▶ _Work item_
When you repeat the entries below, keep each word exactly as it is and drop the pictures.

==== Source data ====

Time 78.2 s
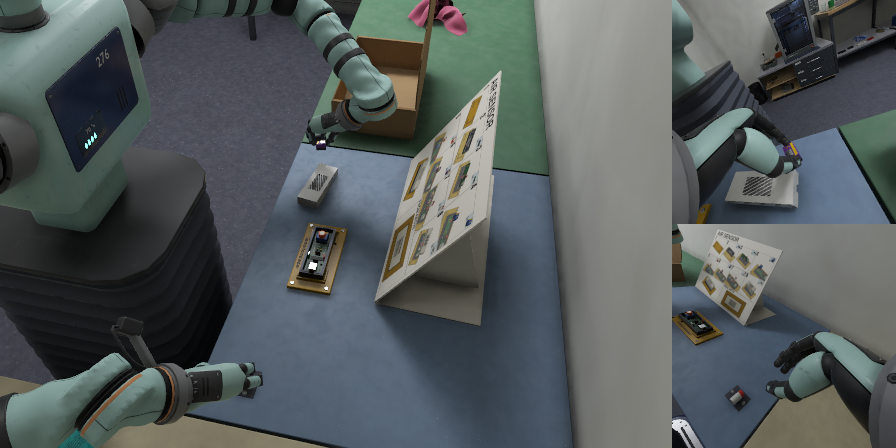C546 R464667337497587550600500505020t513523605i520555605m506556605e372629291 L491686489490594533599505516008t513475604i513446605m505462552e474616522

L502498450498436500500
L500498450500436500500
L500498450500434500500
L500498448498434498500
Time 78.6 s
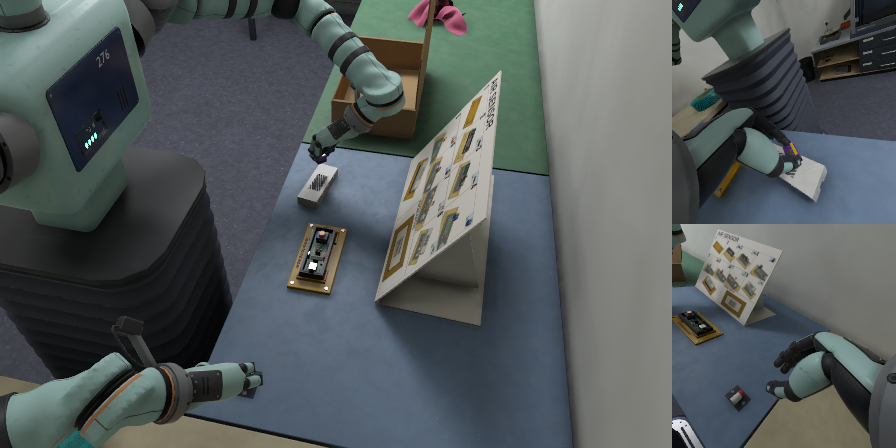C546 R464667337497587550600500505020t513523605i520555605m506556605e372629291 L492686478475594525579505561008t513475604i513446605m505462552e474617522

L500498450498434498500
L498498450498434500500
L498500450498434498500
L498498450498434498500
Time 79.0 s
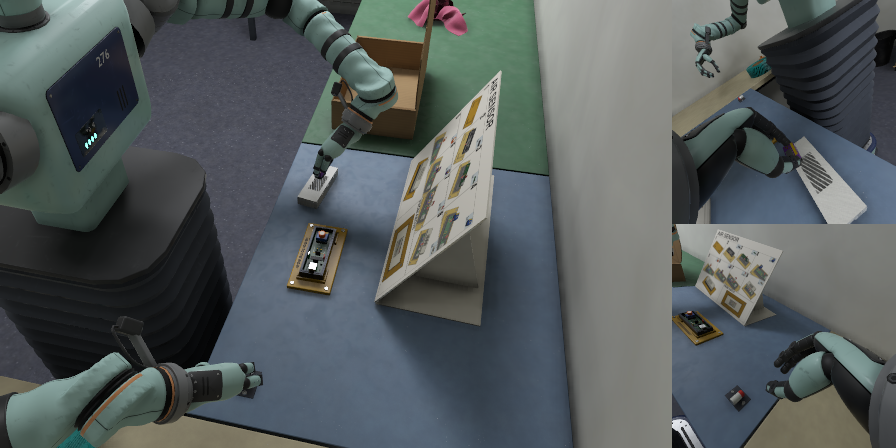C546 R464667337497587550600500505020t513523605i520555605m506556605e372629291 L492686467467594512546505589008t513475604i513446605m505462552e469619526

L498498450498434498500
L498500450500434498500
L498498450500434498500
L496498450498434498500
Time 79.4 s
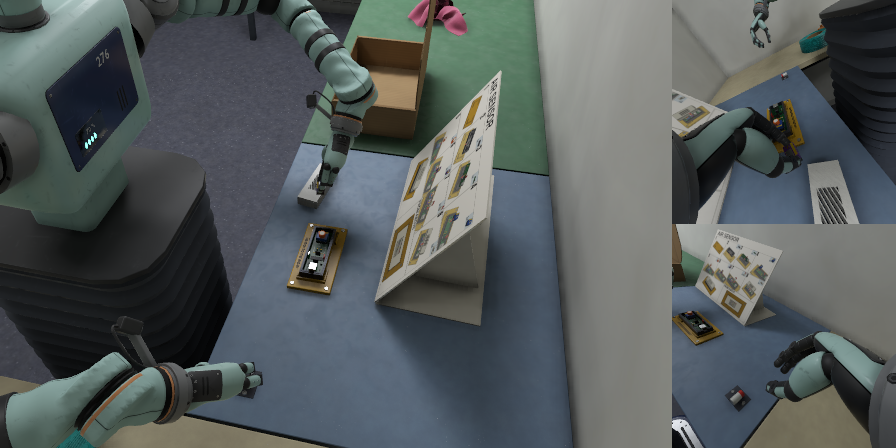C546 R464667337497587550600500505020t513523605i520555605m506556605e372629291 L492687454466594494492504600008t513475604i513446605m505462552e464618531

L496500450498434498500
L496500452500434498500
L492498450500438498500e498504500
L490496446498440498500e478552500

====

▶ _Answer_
Time 78.2 s
C546 R464667337497587550600500505020t513523605i520555605m506556605e372629291 L491686489490594533599505516008t513475604i513446605m505462552e474616522

L502498450498436500500
L500498450500436500500
L500498450500434500500
L500498448498434498500
Time 78.6 s
C546 R464667337497587550600500505020t513523605i520555605m506556605e372629291 L492686478475594525579505561008t513475604i513446605m505462552e474617522

L500498450498434498500
L498498450498434500500
L498500450498434498500
L498498450498434498500
Time 79.0 s
C546 R464667337497587550600500505020t513523605i520555605m506556605e372629291 L492686467467594512546505589008t513475604i513446605m505462552e469619526

L498498450498434498500
L498500450500434498500
L498498450500434498500
L496498450498434498500
Time 79.4 s
C546 R464667337497587550600500505020t513523605i520555605m506556605e372629291 L492687454466594494492504600008t513475604i513446605m505462552e464618531

L496500450498434498500
L496500452500434498500
L492498450500438498500e498504500
L490496446498440498500e478552500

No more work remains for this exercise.